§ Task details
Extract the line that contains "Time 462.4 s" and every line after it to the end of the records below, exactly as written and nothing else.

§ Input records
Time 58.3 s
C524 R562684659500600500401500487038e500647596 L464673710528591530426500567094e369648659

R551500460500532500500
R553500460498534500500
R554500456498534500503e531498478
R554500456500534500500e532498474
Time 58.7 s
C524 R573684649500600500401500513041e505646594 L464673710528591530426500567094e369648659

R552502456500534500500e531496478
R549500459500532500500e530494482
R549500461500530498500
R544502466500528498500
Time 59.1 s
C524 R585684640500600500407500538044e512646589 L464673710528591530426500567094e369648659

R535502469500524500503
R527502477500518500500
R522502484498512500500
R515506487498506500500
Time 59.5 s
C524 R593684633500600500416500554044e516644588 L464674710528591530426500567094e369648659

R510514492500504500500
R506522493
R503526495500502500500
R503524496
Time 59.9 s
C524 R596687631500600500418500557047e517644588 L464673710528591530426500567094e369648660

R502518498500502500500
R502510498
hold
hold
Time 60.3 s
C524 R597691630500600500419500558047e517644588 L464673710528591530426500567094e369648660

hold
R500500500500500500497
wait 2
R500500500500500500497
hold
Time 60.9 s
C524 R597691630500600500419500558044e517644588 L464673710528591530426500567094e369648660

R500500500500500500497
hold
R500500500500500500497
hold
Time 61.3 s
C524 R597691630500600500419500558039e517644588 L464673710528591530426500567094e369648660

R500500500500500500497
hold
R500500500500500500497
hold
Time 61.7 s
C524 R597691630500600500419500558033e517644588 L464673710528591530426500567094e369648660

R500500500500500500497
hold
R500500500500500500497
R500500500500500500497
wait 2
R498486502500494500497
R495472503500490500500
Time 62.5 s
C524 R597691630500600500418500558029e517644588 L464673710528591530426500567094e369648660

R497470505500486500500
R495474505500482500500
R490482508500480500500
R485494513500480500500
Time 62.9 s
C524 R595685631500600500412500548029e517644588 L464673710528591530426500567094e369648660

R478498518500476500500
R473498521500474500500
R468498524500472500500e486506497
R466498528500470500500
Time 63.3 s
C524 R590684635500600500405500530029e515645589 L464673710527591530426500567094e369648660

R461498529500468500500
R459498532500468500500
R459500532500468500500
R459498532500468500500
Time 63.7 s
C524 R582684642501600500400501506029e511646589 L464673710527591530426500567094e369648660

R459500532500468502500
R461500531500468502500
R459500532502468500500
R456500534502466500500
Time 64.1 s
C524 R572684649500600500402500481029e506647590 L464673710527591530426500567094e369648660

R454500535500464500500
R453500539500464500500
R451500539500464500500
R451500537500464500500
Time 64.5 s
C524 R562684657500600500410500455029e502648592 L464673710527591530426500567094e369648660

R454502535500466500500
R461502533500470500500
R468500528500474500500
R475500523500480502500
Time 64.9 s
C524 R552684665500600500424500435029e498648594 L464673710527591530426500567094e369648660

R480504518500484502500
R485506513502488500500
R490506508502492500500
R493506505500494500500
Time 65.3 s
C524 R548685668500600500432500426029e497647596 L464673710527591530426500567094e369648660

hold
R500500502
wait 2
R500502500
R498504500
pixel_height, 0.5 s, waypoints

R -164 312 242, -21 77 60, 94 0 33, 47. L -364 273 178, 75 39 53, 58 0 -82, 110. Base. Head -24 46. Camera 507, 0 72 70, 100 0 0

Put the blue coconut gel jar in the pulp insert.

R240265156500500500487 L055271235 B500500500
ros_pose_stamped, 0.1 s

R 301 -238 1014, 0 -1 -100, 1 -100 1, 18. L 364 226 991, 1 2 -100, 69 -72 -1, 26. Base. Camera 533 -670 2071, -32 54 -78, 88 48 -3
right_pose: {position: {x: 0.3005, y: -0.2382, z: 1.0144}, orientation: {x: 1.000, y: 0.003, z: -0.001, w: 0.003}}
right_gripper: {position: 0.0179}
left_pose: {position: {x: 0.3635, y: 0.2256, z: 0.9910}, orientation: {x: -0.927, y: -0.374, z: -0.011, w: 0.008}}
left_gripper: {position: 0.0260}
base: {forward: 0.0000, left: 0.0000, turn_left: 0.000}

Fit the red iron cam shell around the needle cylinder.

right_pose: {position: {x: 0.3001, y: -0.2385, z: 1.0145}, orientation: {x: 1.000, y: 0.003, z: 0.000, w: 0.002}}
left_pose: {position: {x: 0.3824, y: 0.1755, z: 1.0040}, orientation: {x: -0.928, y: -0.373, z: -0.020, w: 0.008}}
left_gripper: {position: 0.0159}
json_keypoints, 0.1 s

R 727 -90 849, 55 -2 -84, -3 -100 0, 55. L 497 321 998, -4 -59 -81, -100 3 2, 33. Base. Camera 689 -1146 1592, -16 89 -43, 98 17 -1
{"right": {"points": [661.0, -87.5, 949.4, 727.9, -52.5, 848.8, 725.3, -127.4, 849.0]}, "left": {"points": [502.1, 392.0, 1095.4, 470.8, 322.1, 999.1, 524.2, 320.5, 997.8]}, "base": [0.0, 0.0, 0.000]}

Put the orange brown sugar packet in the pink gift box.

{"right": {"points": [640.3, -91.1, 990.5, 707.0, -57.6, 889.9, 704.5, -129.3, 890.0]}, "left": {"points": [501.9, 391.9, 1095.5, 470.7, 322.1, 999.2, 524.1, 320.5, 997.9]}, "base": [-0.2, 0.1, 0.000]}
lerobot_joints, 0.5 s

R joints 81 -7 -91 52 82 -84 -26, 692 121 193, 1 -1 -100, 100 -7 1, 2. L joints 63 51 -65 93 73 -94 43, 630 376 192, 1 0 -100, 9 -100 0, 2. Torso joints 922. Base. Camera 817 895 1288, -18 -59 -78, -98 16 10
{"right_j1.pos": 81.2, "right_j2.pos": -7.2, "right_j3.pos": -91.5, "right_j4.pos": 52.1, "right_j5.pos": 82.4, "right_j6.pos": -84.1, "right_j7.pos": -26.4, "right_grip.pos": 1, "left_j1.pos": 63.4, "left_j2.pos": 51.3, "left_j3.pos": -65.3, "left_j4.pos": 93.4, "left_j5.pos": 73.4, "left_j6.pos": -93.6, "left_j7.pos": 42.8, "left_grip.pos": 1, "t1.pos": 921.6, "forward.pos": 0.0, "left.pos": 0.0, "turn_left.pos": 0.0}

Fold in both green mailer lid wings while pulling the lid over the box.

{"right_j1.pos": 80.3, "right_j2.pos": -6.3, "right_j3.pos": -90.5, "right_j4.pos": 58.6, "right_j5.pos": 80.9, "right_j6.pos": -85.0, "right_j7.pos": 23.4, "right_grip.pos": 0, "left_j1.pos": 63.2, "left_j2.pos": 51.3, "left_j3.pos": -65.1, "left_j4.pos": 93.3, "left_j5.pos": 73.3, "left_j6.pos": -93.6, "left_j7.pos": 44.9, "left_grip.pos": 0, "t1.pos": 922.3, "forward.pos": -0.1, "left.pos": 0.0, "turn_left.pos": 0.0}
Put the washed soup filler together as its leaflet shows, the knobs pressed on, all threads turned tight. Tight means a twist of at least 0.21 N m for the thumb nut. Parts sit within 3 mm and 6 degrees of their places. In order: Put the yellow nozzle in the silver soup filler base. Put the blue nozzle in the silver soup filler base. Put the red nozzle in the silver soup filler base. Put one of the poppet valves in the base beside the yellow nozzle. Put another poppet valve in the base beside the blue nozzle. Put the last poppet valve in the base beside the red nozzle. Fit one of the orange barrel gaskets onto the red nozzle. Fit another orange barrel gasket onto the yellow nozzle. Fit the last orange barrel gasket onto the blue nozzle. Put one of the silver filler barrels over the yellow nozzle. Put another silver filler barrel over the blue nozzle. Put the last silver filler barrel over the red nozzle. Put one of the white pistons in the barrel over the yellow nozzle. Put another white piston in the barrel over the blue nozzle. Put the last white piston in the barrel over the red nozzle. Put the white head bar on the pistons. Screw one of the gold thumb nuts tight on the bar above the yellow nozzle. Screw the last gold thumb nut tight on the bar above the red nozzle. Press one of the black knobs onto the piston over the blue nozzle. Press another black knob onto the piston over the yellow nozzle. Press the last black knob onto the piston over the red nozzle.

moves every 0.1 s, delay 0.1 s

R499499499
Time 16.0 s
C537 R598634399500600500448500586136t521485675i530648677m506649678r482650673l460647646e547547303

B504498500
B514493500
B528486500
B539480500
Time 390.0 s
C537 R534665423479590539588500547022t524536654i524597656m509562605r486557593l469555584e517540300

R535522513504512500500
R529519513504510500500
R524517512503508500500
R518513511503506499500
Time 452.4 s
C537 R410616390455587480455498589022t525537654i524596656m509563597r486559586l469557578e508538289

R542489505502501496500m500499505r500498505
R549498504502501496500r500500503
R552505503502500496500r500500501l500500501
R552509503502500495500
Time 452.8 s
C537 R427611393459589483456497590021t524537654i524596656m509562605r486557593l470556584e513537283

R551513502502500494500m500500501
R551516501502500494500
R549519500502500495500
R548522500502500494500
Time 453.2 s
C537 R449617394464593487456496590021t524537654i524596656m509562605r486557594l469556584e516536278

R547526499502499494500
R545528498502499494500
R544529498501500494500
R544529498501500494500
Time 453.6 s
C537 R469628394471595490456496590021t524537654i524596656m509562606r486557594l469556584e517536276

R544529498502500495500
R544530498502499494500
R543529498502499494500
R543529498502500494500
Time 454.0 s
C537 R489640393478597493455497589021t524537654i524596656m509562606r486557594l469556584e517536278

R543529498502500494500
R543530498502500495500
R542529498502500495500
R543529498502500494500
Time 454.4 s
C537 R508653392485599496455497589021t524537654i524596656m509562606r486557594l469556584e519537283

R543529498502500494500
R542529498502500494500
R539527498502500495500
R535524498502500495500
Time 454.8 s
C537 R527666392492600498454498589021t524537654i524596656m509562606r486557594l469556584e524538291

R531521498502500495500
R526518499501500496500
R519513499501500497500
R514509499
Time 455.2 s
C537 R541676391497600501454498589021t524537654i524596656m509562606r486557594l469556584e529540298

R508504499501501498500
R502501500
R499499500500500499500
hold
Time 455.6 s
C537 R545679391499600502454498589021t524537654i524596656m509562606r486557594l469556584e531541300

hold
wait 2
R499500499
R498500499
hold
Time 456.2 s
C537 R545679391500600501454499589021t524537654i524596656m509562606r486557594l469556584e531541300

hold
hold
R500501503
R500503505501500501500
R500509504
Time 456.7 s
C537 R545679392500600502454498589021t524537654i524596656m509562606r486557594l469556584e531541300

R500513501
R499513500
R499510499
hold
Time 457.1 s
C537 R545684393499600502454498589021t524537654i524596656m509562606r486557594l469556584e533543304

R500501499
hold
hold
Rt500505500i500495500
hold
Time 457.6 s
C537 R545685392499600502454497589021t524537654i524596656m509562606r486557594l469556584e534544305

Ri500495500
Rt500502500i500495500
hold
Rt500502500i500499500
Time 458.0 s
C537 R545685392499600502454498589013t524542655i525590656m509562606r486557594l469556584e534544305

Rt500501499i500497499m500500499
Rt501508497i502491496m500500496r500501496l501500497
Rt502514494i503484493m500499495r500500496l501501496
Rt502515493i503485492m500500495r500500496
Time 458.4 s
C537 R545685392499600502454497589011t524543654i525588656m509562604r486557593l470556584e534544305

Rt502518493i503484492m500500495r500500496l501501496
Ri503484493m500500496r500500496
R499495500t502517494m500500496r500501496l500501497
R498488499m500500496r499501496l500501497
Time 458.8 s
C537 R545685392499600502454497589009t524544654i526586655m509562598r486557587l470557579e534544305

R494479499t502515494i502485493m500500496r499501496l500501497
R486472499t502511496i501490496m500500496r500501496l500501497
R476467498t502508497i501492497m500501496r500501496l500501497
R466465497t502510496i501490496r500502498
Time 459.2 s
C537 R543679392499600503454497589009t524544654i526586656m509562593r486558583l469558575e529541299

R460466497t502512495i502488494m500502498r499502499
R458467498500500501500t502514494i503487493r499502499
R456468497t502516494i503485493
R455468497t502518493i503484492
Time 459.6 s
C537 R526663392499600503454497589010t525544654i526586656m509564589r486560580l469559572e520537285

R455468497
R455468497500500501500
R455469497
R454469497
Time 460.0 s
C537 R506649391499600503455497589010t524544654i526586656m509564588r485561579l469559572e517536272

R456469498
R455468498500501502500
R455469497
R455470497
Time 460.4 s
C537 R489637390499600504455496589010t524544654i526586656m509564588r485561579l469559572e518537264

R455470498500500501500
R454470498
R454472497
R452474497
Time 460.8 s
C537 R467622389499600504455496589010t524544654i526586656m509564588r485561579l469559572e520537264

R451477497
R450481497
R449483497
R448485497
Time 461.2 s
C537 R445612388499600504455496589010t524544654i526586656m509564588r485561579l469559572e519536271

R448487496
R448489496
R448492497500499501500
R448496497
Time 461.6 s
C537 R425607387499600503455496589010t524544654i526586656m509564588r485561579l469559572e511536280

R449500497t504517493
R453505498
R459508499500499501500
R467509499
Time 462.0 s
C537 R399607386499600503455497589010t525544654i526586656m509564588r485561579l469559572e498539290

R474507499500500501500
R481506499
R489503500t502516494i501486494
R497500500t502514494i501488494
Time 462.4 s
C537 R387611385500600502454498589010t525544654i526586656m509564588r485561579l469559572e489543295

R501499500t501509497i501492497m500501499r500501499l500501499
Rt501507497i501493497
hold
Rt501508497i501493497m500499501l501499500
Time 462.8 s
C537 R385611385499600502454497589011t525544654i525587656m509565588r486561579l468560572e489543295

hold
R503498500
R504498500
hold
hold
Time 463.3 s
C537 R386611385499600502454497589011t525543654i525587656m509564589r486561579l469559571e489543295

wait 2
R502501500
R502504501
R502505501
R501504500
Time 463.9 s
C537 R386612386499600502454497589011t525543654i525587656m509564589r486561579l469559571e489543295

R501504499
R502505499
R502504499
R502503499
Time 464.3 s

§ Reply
Time 462.4 s
C537 R387611385500600502454498589010t525544654i526586656m509564588r485561579l469559572e489543295

R501499500t501509497i501492497m500501499r500501499l500501499
Rt501507497i501493497
hold
Rt501508497i501493497m500499501l501499500
Time 462.8 s
C537 R385611385499600502454497589011t525544654i525587656m509565588r486561579l468560572e489543295

hold
R503498500
R504498500
hold
hold
Time 463.3 s
C537 R386611385499600502454497589011t525543654i525587656m509564589r486561579l469559571e489543295

wait 2
R502501500
R502504501
R502505501
R501504500
Time 463.9 s
C537 R386612386499600502454497589011t525543654i525587656m509564589r486561579l469559571e489543295

R501504499
R502505499
R502504499
R502503499
Time 464.3 s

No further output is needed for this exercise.